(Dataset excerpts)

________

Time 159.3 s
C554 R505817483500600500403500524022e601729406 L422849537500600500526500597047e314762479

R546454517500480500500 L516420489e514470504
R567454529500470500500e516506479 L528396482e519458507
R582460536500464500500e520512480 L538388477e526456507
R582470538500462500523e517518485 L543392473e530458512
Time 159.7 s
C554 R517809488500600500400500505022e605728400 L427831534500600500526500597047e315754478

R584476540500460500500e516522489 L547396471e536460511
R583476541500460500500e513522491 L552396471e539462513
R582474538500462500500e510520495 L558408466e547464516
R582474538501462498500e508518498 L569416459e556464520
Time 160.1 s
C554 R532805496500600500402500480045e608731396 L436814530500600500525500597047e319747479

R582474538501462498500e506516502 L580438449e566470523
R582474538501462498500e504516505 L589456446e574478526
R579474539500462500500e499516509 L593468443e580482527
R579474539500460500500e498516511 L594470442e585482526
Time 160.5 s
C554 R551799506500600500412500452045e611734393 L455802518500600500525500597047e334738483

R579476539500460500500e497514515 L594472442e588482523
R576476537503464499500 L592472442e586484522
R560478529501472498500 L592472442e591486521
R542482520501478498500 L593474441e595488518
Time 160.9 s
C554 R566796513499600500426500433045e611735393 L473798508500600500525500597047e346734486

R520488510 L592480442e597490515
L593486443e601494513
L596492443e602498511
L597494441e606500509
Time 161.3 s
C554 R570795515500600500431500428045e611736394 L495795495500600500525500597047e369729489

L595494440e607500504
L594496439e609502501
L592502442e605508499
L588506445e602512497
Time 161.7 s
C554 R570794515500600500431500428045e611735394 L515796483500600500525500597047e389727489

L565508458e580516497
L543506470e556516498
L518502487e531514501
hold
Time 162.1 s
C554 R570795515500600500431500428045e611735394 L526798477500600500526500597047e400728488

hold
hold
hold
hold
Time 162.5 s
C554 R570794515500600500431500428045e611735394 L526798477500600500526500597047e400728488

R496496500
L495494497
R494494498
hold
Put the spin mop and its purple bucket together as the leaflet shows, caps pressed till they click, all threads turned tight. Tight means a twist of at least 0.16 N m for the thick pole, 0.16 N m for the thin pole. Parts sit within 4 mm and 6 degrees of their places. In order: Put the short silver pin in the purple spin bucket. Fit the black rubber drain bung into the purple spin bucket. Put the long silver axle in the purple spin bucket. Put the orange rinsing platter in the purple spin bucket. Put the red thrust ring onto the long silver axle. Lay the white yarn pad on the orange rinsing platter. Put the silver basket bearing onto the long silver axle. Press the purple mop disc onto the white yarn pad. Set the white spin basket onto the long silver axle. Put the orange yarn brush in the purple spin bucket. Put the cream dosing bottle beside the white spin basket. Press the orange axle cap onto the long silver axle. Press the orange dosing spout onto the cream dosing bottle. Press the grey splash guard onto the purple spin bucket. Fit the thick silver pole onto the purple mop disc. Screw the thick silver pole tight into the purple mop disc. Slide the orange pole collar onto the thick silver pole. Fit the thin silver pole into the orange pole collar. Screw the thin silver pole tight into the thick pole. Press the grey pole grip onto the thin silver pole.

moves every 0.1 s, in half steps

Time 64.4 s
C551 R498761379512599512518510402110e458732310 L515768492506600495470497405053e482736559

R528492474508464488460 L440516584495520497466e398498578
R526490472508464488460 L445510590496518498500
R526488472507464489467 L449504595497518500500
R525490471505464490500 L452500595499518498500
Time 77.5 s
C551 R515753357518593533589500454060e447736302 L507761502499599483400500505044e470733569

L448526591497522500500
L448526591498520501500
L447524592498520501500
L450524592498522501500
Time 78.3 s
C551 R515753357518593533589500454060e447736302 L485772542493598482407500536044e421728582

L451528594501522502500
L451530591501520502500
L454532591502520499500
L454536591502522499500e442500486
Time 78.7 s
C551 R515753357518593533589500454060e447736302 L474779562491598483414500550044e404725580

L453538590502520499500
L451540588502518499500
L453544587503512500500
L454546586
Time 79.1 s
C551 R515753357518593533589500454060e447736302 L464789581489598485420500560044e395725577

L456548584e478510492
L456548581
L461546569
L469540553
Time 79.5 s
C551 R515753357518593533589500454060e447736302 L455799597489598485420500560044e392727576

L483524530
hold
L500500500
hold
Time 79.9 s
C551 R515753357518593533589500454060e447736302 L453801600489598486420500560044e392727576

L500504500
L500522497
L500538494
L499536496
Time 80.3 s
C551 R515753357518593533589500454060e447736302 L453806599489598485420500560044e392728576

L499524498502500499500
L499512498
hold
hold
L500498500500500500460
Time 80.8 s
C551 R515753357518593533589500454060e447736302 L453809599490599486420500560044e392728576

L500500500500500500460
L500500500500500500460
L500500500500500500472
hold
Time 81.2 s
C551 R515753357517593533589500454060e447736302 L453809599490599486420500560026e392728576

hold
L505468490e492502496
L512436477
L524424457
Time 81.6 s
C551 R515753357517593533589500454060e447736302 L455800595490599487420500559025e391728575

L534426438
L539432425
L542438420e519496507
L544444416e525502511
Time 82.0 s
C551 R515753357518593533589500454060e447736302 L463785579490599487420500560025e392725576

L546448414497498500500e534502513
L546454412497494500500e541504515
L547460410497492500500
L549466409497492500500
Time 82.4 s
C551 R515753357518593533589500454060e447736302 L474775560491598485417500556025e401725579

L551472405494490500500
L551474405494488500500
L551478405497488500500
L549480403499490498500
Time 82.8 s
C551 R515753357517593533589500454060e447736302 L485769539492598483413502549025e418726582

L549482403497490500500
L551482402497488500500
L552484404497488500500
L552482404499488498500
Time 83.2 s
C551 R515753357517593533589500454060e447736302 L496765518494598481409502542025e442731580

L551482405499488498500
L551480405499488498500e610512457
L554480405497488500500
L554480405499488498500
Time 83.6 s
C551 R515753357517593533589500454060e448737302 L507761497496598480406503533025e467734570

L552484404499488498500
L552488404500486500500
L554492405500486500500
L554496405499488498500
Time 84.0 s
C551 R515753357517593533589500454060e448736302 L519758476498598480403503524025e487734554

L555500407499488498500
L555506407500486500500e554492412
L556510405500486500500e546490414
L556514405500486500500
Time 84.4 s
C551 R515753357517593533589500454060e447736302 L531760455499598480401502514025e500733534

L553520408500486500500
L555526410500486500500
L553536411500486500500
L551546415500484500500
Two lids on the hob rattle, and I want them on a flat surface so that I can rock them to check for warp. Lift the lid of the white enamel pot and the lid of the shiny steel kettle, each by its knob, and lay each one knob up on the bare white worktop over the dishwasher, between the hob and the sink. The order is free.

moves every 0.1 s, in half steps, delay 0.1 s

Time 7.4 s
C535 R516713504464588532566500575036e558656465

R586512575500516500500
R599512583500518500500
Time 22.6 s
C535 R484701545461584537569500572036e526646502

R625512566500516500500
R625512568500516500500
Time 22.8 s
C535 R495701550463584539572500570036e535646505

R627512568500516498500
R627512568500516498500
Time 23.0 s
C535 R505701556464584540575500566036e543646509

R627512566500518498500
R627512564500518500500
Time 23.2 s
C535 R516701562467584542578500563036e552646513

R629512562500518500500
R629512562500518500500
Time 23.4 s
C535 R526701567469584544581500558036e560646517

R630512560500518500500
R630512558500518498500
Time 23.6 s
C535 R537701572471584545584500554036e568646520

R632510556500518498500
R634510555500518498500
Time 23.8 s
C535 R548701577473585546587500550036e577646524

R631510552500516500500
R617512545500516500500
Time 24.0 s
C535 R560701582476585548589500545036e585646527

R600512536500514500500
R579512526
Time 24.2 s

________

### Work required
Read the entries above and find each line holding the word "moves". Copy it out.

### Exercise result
moves every 0.1 s, in half steps
moves every 0.1 s, in half steps, delay 0.1 s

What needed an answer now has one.